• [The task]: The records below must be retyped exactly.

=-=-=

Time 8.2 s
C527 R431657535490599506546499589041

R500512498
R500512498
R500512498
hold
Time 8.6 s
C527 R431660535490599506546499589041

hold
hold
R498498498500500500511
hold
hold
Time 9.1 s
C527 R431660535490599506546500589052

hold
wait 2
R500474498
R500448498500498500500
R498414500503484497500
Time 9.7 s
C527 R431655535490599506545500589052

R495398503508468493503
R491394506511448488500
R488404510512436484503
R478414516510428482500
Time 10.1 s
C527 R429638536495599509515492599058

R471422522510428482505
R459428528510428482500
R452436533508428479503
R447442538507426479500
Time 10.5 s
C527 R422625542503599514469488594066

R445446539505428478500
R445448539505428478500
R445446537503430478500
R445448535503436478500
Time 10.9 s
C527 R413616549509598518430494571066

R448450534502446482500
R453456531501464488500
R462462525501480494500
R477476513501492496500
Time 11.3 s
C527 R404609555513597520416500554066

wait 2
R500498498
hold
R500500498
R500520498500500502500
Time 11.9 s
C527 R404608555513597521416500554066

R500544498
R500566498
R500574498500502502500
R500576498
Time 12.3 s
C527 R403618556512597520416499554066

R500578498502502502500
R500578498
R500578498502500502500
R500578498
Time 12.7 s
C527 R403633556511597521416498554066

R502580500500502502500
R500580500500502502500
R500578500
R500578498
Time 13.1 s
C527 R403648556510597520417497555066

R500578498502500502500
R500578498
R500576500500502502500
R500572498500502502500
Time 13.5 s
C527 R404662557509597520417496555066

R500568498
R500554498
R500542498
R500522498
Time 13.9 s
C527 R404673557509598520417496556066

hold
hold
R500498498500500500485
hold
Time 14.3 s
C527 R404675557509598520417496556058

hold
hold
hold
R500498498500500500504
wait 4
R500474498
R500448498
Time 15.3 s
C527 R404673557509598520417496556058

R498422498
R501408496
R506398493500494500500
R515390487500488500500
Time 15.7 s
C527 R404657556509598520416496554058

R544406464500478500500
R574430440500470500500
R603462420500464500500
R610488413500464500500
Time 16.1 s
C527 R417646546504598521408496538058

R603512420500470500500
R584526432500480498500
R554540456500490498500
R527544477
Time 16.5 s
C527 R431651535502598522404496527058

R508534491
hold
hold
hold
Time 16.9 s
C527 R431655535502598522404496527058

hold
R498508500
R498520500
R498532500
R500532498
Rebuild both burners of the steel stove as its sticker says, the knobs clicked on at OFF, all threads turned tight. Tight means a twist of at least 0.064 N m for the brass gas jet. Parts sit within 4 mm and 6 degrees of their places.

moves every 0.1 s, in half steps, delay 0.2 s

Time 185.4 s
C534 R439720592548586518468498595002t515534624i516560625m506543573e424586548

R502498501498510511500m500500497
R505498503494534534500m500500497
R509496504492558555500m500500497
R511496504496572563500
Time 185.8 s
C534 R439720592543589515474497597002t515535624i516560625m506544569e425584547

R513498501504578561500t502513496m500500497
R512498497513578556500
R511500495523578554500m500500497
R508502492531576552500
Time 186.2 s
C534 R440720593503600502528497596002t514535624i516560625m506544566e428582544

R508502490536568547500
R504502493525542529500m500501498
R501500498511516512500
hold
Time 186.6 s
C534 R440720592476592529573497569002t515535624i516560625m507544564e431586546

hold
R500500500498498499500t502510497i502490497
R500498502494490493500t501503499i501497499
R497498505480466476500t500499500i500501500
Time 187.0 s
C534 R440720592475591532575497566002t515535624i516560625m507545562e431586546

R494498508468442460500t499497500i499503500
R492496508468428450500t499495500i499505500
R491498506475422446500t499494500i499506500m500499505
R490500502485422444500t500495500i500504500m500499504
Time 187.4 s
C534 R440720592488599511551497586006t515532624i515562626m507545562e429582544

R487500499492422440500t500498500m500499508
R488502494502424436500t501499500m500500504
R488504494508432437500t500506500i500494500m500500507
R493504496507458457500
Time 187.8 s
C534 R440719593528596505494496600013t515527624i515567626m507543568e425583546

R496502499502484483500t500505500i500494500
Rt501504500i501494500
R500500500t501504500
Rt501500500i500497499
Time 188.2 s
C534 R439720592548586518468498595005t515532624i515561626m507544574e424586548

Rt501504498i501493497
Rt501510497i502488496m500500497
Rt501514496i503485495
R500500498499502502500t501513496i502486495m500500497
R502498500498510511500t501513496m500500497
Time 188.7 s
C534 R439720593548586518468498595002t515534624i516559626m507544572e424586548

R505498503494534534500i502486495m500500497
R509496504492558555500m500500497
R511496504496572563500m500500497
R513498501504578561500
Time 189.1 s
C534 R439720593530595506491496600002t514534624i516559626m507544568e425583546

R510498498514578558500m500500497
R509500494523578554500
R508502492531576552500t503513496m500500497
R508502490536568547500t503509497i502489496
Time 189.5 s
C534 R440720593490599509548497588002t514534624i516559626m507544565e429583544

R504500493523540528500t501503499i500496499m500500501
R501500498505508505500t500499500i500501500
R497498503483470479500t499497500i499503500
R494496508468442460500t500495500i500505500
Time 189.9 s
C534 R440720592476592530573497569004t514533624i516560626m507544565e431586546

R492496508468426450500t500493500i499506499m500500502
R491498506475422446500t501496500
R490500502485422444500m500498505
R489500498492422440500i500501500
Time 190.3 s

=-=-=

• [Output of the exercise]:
Time 8.2 s
C527 R431657535490599506546499589041

R500512498
R500512498
R500512498
hold
Time 8.6 s
C527 R431660535490599506546499589041

hold
hold
R498498498500500500511
hold
hold
Time 9.1 s
C527 R431660535490599506546500589052

hold
wait 2
R500474498
R500448498500498500500
R498414500503484497500
Time 9.7 s
C527 R431655535490599506545500589052

R495398503508468493503
R491394506511448488500
R488404510512436484503
R478414516510428482500
Time 10.1 s
C527 R429638536495599509515492599058

R471422522510428482505
R459428528510428482500
R452436533508428479503
R447442538507426479500
Time 10.5 s
C527 R422625542503599514469488594066

R445446539505428478500
R445448539505428478500
R445446537503430478500
R445448535503436478500
Time 10.9 s
C527 R413616549509598518430494571066

R448450534502446482500
R453456531501464488500
R462462525501480494500
R477476513501492496500
Time 11.3 s
C527 R404609555513597520416500554066

wait 2
R500498498
hold
R500500498
R500520498500500502500
Time 11.9 s
C527 R404608555513597521416500554066

R500544498
R500566498
R500574498500502502500
R500576498
Time 12.3 s
C527 R403618556512597520416499554066

R500578498502502502500
R500578498
R500578498502500502500
R500578498
Time 12.7 s
C527 R403633556511597521416498554066

R502580500500502502500
R500580500500502502500
R500578500
R500578498
Time 13.1 s
C527 R403648556510597520417497555066

R500578498502500502500
R500578498
R500576500500502502500
R500572498500502502500
Time 13.5 s
C527 R404662557509597520417496555066

R500568498
R500554498
R500542498
R500522498
Time 13.9 s
C527 R404673557509598520417496556066

hold
hold
R500498498500500500485
hold
Time 14.3 s
C527 R404675557509598520417496556058

hold
hold
hold
R500498498500500500504
wait 4
R500474498
R500448498
Time 15.3 s
C527 R404673557509598520417496556058

R498422498
R501408496
R506398493500494500500
R515390487500488500500
Time 15.7 s
C527 R404657556509598520416496554058

R544406464500478500500
R574430440500470500500
R603462420500464500500
R610488413500464500500
Time 16.1 s
C527 R417646546504598521408496538058

R603512420500470500500
R584526432500480498500
R554540456500490498500
R527544477
Time 16.5 s
C527 R431651535502598522404496527058

R508534491
hold
hold
hold
Time 16.9 s
C527 R431655535502598522404496527058

hold
R498508500
R498520500
R498532500
R500532498
Rebuild both burners of the steel stove as its sticker says, the knobs clicked on at OFF, all threads turned tight. Tight means a twist of at least 0.064 N m for the brass gas jet. Parts sit within 4 mm and 6 degrees of their places.

moves every 0.1 s, in half steps, delay 0.2 s

Time 185.4 s
C534 R439720592548586518468498595002t515534624i516560625m506543573e424586548

R502498501498510511500m500500497
R505498503494534534500m500500497
R509496504492558555500m500500497
R511496504496572563500
Time 185.8 s
C534 R439720592543589515474497597002t515535624i516560625m506544569e425584547

R513498501504578561500t502513496m500500497
R512498497513578556500
R511500495523578554500m500500497
R508502492531576552500
Time 186.2 s
C534 R440720593503600502528497596002t514535624i516560625m506544566e428582544

R508502490536568547500
R504502493525542529500m500501498
R501500498511516512500
hold
Time 186.6 s
C534 R440720592476592529573497569002t515535624i516560625m507544564e431586546

hold
R500500500498498499500t502510497i502490497
R500498502494490493500t501503499i501497499
R497498505480466476500t500499500i500501500
Time 187.0 s
C534 R440720592475591532575497566002t515535624i516560625m507545562e431586546

R494498508468442460500t499497500i499503500
R492496508468428450500t499495500i499505500
R491498506475422446500t499494500i499506500m500499505
R490500502485422444500t500495500i500504500m500499504
Time 187.4 s
C534 R440720592488599511551497586006t515532624i515562626m507545562e429582544

R487500499492422440500t500498500m500499508
R488502494502424436500t501499500m500500504
R488504494508432437500t500506500i500494500m500500507
R493504496507458457500
Time 187.8 s
C534 R440719593528596505494496600013t515527624i515567626m507543568e425583546

R496502499502484483500t500505500i500494500
Rt501504500i501494500
R500500500t501504500
Rt501500500i500497499
Time 188.2 s
C534 R439720592548586518468498595005t515532624i515561626m507544574e424586548

Rt501504498i501493497
Rt501510497i502488496m500500497
Rt501514496i503485495
R500500498499502502500t501513496i502486495m500500497
R502498500498510511500t501513496m500500497
Time 188.7 s
C534 R439720593548586518468498595002t515534624i516559626m507544572e424586548

R505498503494534534500i502486495m500500497
R509496504492558555500m500500497
R511496504496572563500m500500497
R513498501504578561500
Time 189.1 s
C534 R439720593530595506491496600002t514534624i516559626m507544568e425583546

R510498498514578558500m500500497
R509500494523578554500
R508502492531576552500t503513496m500500497
R508502490536568547500t503509497i502489496
Time 189.5 s
C534 R440720593490599509548497588002t514534624i516559626m507544565e429583544

R504500493523540528500t501503499i500496499m500500501
R501500498505508505500t500499500i500501500
R497498503483470479500t499497500i499503500
R494496508468442460500t500495500i500505500
Time 189.9 s
C534 R440720592476592530573497569004t514533624i516560626m507544565e431586546

R492496508468426450500t500493500i499506499m500500502
R491498506475422446500t501496500
R490500502485422444500m500498505
R489500498492422440500i500501500
Time 190.3 s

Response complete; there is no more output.